I would say it's both. It's embarrassing for Facebook because it looks racist even though it really isn't. The system might be emotionless but the people who interact with it aren't, and we don't expect them to be.
Instead, I want to talk about pareidolia. Humans are social creatures. We have evolved to identify others of our kind and read their expressions. This was important to us, as we evolved alongside gorilla analogues as well, and the few of us that couldn't discern one face from another didn't usually last long.
I think we're trying to place too much of a human expectation onto these machines. I think that human features and primate features are strikingly similar, and it's our specialized brains that let us so easily discern. Yes, with enough data and training we could have more accurate models, but we can't cry foul everytime an algorithm doesn't behave like a human does.
Reference: https://www.reddit.com/r/Pareidolia/
So, this is going to happen.
Humans with a lot of experience are. Would kids be? I once referred to firefighter as robots as a kid.
Please do not trivialize acts that have the potential to cut humans so deep with handwavy substantiations. Facebook should have known better, and done better.
When you have an automated system that has irregular behavior to a given input, we call that a bug. Bugs exist in all software, not always unique, but always present. This software is no different than any other. It will have errors. Because the software is categorizing faces, its errors will result in miscategorizing them. The only relevant questions to this are how frequent these errors are and how disparate they are across racial lines.
Another reference: this one is a Tool-Assisted Speedrun of a game that relies on basic image recognition software. While not entirely related, it does show how error-prone these algorithms can be. It's also fun to watch. https://youtu.be/mSFHKAvTGNk
Nobody likes the stories. No reasonable person is celebrating them. You’re not in disagreement with anyone.
These stories are about how we also deeply care about labels and categorization. Aren't we just looking at the natural selection (making them not "last long") of these way too rough AIs that step on bounderies that are pretty important to a lot of people ?

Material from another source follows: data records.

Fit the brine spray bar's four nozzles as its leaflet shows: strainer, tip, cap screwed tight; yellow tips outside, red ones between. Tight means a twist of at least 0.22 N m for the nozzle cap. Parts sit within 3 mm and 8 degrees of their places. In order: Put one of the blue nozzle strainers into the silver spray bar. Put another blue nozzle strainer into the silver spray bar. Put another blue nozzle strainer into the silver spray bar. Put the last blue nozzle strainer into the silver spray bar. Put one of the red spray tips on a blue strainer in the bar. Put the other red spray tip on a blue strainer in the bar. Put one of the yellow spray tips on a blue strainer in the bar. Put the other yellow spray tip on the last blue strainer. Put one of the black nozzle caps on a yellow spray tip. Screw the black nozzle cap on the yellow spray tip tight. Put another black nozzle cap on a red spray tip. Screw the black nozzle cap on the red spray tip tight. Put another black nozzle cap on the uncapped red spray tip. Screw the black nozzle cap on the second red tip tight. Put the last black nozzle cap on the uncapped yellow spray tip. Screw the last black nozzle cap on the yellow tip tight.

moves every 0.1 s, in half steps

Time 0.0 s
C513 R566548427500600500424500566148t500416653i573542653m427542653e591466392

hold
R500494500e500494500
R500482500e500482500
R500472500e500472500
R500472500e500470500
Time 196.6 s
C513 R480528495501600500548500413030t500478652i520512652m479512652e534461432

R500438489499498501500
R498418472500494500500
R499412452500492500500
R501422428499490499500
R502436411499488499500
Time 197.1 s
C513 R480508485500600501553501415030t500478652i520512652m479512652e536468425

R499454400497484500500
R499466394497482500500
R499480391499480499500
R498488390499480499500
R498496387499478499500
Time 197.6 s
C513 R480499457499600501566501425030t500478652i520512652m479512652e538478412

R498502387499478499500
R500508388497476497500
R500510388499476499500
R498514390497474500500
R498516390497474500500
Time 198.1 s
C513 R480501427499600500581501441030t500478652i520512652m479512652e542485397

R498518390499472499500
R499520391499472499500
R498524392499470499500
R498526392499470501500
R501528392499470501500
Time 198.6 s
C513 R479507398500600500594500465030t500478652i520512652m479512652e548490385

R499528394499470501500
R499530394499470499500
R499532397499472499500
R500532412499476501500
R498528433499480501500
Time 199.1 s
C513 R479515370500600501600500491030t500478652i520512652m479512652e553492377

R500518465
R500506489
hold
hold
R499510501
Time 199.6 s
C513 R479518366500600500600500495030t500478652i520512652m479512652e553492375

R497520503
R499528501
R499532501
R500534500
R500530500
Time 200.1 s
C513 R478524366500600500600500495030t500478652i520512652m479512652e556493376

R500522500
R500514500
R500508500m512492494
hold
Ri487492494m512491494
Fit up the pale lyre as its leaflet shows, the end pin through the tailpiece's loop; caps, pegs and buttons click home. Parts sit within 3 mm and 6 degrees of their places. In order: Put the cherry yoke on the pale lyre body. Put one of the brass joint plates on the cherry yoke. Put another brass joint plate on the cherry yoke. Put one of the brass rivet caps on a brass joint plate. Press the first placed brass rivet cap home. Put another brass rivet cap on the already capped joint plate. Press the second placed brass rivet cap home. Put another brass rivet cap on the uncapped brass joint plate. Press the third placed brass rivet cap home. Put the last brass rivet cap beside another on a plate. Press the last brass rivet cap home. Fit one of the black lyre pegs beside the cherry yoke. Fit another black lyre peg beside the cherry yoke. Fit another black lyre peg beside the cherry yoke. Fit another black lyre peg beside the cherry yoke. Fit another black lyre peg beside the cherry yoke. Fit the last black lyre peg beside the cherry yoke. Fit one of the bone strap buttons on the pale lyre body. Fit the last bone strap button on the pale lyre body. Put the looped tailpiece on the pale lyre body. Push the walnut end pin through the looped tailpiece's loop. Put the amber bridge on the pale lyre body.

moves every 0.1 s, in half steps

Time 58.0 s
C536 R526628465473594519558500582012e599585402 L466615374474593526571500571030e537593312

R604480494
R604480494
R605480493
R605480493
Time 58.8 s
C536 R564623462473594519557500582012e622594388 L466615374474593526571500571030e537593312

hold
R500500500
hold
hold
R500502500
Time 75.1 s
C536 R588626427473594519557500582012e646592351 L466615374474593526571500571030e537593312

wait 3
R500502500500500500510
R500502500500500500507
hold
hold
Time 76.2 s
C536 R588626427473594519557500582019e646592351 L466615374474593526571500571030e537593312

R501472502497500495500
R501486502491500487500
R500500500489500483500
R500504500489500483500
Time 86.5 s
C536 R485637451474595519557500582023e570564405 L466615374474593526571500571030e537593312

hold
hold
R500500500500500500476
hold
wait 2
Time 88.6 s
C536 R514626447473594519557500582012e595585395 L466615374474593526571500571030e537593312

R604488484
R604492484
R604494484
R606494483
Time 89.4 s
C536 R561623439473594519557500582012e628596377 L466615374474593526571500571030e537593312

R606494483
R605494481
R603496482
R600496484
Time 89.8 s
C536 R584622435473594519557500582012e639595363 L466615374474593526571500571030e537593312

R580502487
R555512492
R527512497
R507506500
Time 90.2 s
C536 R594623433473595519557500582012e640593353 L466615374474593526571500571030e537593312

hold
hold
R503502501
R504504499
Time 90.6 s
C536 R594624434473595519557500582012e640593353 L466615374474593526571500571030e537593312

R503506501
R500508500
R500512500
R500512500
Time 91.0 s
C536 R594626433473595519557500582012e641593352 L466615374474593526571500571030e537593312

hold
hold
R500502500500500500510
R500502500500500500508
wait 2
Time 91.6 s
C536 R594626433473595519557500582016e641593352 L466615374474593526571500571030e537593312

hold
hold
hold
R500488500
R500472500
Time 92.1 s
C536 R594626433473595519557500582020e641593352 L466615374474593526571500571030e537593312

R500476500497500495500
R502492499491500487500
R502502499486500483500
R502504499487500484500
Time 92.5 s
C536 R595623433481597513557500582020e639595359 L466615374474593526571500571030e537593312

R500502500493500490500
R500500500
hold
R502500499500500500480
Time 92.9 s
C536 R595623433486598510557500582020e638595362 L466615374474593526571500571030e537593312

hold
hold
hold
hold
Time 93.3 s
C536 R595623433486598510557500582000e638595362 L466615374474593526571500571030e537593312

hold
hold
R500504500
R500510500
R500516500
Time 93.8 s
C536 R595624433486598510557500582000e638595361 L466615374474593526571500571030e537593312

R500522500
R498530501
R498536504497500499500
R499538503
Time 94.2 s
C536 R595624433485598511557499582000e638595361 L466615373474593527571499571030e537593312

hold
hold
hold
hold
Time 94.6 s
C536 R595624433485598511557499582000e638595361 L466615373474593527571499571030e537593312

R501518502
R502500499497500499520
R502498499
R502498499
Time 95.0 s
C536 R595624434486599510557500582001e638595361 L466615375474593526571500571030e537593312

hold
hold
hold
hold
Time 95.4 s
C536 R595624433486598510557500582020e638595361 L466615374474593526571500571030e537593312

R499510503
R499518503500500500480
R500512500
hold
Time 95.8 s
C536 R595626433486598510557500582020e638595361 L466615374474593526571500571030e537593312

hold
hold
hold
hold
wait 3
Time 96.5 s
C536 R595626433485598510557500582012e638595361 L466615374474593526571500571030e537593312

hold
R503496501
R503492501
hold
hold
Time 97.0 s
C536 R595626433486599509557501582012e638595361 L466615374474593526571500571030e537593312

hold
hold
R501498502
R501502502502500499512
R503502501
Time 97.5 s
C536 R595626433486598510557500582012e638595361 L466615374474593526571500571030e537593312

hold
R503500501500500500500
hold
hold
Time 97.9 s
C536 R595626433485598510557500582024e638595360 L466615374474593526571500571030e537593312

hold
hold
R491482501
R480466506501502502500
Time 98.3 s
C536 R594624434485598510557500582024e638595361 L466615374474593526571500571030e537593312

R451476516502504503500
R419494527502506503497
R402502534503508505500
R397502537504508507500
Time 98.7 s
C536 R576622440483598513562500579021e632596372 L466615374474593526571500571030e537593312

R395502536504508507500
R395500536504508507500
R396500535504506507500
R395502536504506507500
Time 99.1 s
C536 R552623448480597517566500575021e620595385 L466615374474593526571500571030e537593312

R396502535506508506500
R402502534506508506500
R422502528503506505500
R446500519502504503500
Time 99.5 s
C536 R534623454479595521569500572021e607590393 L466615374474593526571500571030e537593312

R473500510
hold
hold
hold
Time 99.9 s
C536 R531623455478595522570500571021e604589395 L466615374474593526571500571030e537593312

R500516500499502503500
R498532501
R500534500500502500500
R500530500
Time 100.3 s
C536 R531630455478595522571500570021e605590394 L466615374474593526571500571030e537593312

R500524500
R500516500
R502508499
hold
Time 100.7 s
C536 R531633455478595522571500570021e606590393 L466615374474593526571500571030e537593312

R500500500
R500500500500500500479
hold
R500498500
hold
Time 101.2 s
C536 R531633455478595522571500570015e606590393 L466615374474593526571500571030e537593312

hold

Oh well, it's the times we live in.
If people simply laughed at the results and fixed the problems they'd miss all the endorphin rush of outrage.
From what I can tell the only fix here is a hardcoded workaround outside the net, or a substantially more powerful architecture.
I think the conversation can be made a lot simpler.
AI isn’t ready for anything important. Done. That’s it. If one of the pioneers in the field can’t determine black peoples from primates - it isn’t ready for driving or war or legal matters or really anything of importance.
I think we (colloquial) made something kinda cool and jumped the gun on when and where to use it.
Facebook disabled Thai-to-English translation back in April because it translated the queen as “slut” and it’s been disabled since.
Maybe we should learn to accept non-fatal errors from applications instead of forcing things to stop entirely.
I find it ridiculous that my Photos app suggests I change monkey to “lemur” while I have plenty of photos of monkeys and zero of lemurs.
If you shine enough light on it, apparently the brand does. If a human were to do this, the company would immediately fire the employee and cut all ties with them. But as the article points out, 'fixing' an AI mistake isn't really a fix at all:
> [Google] said it was "appalled and genuinely sorry", though its fix, Wired reported in 2018, was simply to censor photo searches and tags for the word "gorilla".